I work at Pilgrim and tours are not allowed just as you would not ask to tour any other operating hospital unless you planned on being a patient. If the campus was closed then I could understand giving tours. But giving tours while populated is degrading to the patients. They are here to be cared for and hopefully get better and are not a tourist attraction.
these storys are scary im going this saurday and im really scared i went yesterday and almost pooped my self cause we heard all spookey sounds......i need to know what to bring and whats there to except....you can message me on facebook type in my name Nicolas Dainotto im from ny long island deer park..thanks.
How profoundly sad that someone was so alone that his/her body was forgotton in a morgue. Forgotten in life and in death. My Grandmother suffered from dimentia and died in a nursing home, howling. I was there, and I will never forget that sound, the look on her face, the way she looked when life finally, mercifully left her, or the thought that went through my mind as I held her hand: it's not at all like it looks in the movies.
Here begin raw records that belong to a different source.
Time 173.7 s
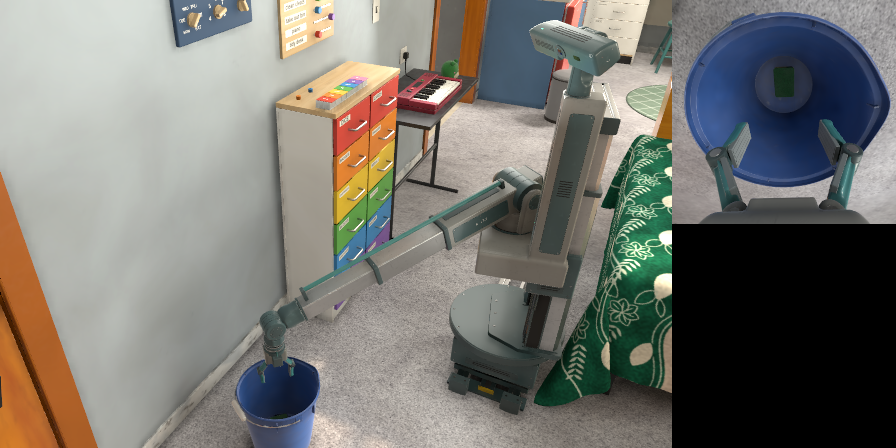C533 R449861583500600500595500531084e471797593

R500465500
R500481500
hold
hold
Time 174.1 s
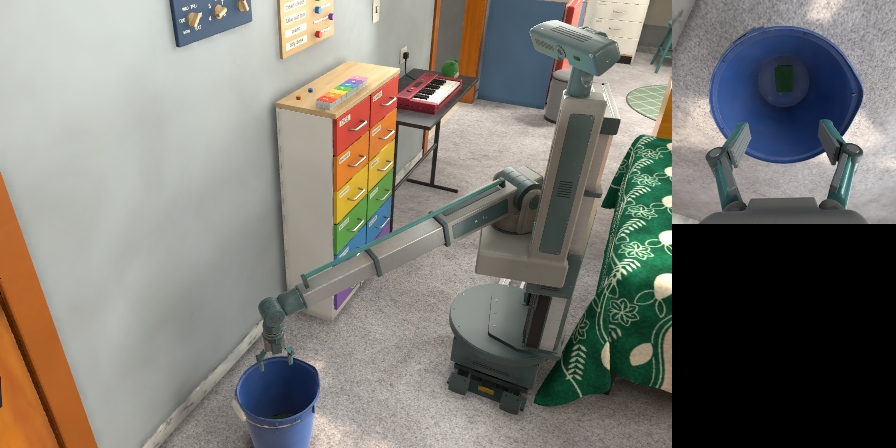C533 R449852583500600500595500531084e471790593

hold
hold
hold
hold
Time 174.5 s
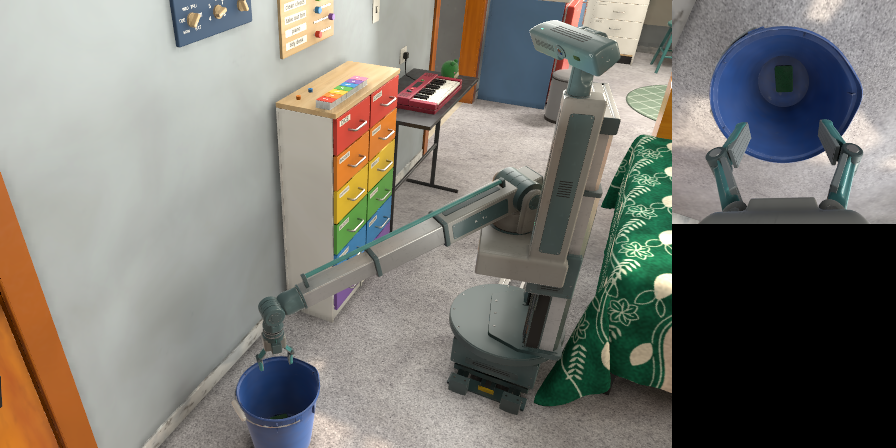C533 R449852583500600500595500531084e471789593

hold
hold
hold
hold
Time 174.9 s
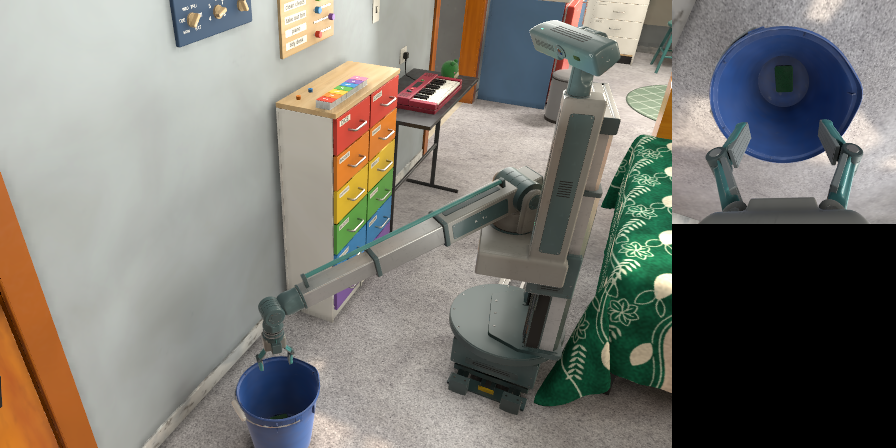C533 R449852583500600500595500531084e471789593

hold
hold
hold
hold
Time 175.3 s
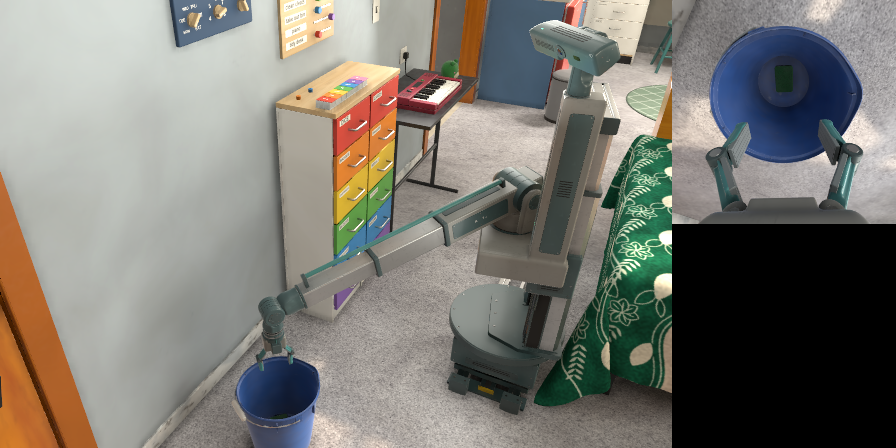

An example of how evocative your photos are for me, Mr. Motts.
Im a high school student and i'm in the middle of doing a photography project on psychiatric asylums. This is an amazing picture, very moving and interesting. Do you know what building or floor this picture was taken on? Was it building 23?
Yes, medical building #23, ground floor.
thanks so much!
Imagine if this was a animated wallpaper and something/one walked around in the background .....too sweets . I want
My mother was institutionalized in PSH in 1961 when I was 8 years old. My father would take me in the car with him to visit her on the weekends, but leave me in the car. Just the sight of this place have me the chills and I had nightmares about it for the longest time. She was released and came home later that year, with the advances of psychiatric medications got to the point where she never had to be returned to this place, thank God. My mother died in 1983, but was never really a whole person. Only in death was she finally released of the grips of her mental illness. Readers, pray for those who are ill and pray for their families. Those who are sick arte unaware of what is going on really, it is their families who really suffer.